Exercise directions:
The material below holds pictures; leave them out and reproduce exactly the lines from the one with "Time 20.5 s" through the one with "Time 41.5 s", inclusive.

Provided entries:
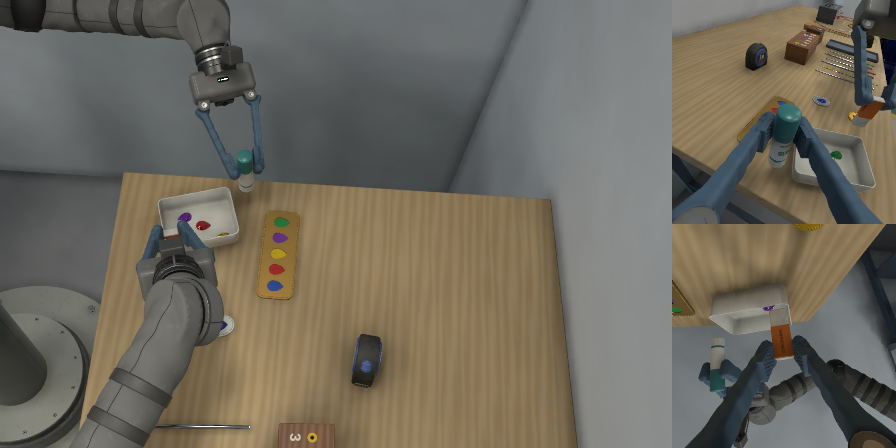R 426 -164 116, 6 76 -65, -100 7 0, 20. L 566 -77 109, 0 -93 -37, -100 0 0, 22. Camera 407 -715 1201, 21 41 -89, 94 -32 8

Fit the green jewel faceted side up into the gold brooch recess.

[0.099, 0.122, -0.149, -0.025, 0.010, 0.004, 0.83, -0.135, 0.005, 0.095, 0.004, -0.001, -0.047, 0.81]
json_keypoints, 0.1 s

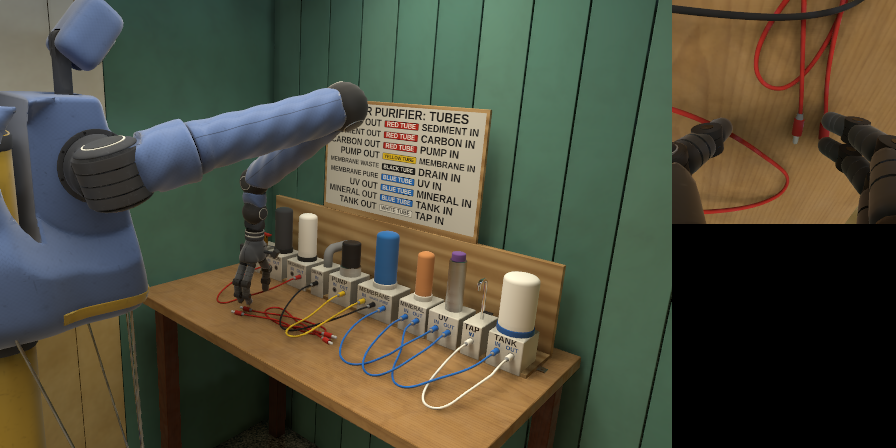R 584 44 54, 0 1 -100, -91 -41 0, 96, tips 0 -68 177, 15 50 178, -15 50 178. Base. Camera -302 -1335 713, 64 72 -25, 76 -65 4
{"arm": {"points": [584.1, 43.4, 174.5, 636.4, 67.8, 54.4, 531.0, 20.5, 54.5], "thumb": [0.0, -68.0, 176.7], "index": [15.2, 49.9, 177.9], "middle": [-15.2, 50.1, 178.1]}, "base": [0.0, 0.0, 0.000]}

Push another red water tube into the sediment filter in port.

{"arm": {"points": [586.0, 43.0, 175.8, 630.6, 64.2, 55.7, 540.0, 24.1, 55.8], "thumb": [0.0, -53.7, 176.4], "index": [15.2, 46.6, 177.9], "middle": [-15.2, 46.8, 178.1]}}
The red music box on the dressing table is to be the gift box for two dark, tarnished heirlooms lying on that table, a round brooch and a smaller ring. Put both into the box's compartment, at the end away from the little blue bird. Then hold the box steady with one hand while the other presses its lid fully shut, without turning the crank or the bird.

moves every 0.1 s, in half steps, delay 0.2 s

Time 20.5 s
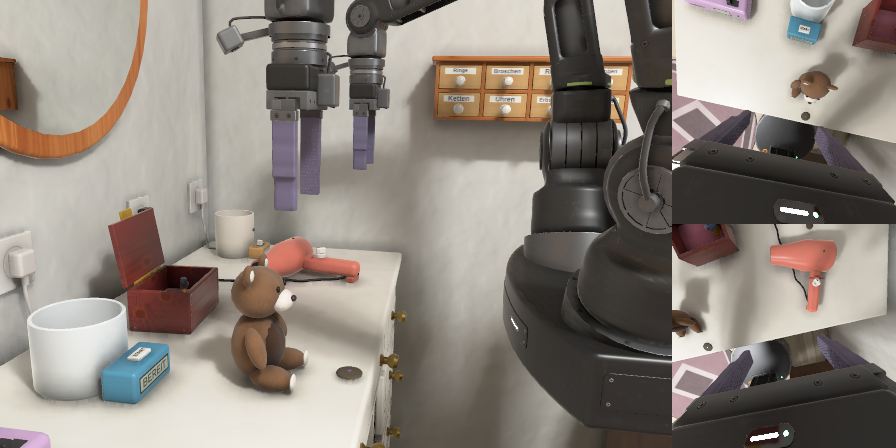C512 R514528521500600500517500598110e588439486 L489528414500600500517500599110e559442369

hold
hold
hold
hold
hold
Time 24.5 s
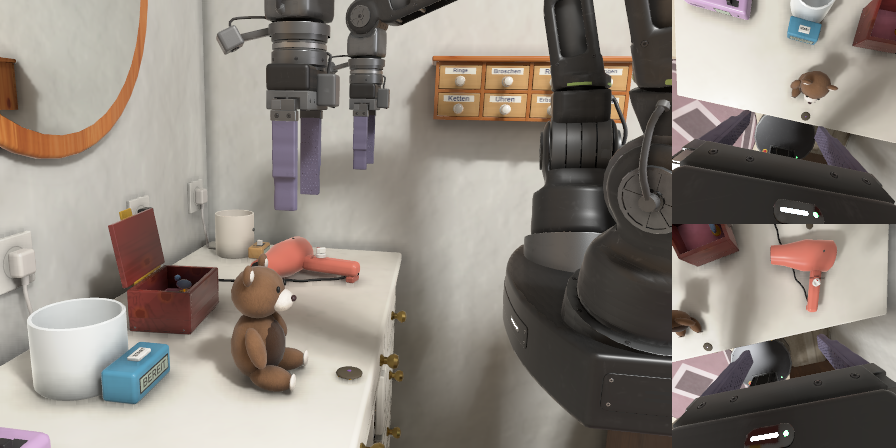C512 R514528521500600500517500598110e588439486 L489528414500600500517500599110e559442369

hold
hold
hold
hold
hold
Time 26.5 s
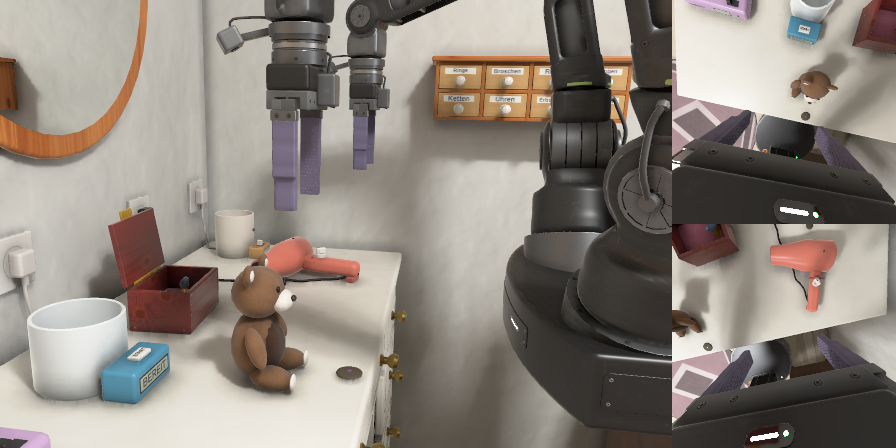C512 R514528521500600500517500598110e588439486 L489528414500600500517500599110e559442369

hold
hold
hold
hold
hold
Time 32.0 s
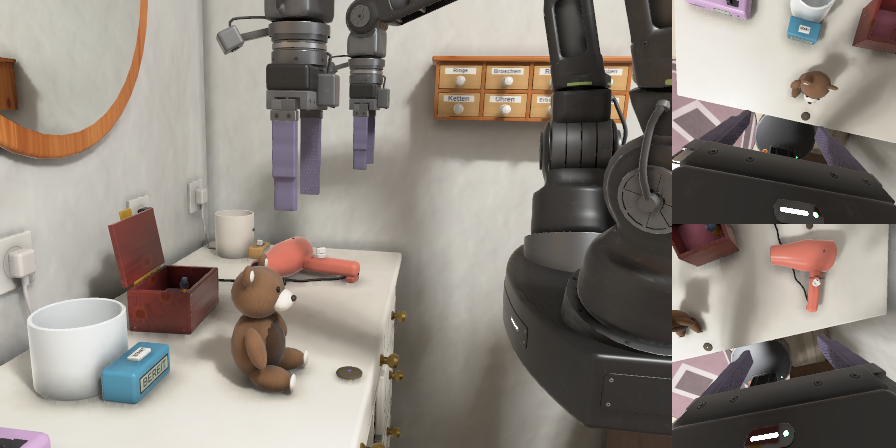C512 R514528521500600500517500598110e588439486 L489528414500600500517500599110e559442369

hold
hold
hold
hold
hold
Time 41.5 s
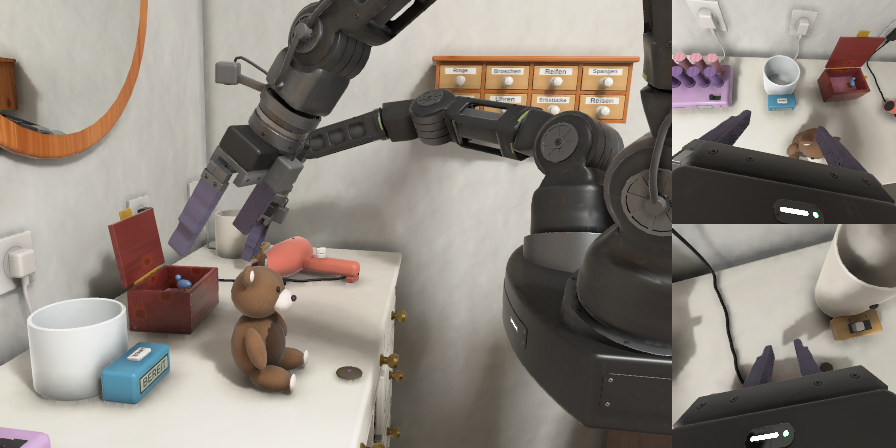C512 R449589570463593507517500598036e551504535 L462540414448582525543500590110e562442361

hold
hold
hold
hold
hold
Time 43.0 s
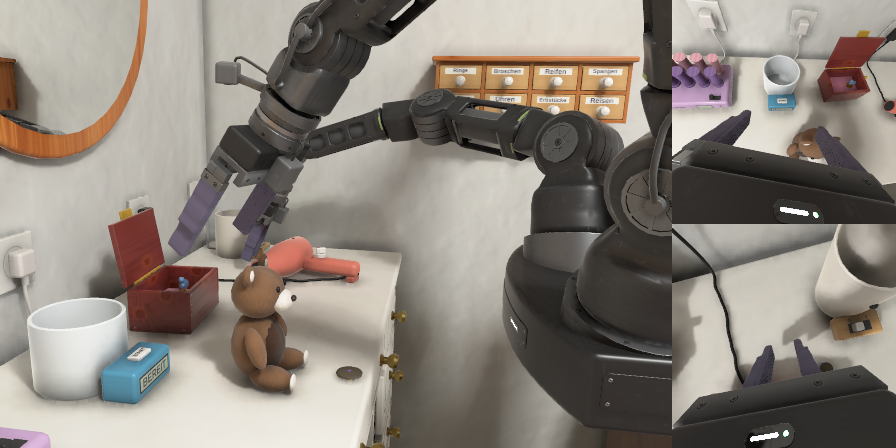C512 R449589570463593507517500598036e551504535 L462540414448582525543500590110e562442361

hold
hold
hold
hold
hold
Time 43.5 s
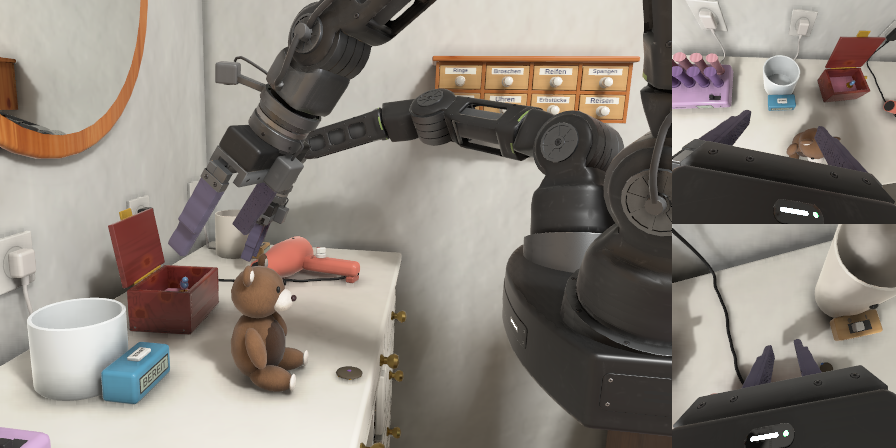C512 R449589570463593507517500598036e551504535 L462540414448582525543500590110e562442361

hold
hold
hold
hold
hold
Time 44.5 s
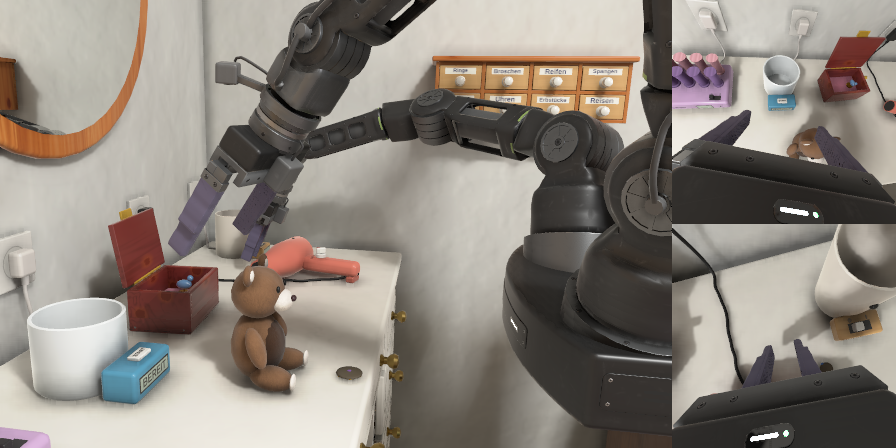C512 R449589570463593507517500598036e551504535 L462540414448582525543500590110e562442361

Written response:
Time 20.5 s
C512 R514528521500600500517500598110e588439486 L489528414500600500517500599110e559442369

hold
hold
hold
hold
hold
Time 24.5 s
C512 R514528521500600500517500598110e588439486 L489528414500600500517500599110e559442369

hold
hold
hold
hold
hold
Time 26.5 s
C512 R514528521500600500517500598110e588439486 L489528414500600500517500599110e559442369

hold
hold
hold
hold
hold
Time 32.0 s
C512 R514528521500600500517500598110e588439486 L489528414500600500517500599110e559442369

hold
hold
hold
hold
hold
Time 41.5 s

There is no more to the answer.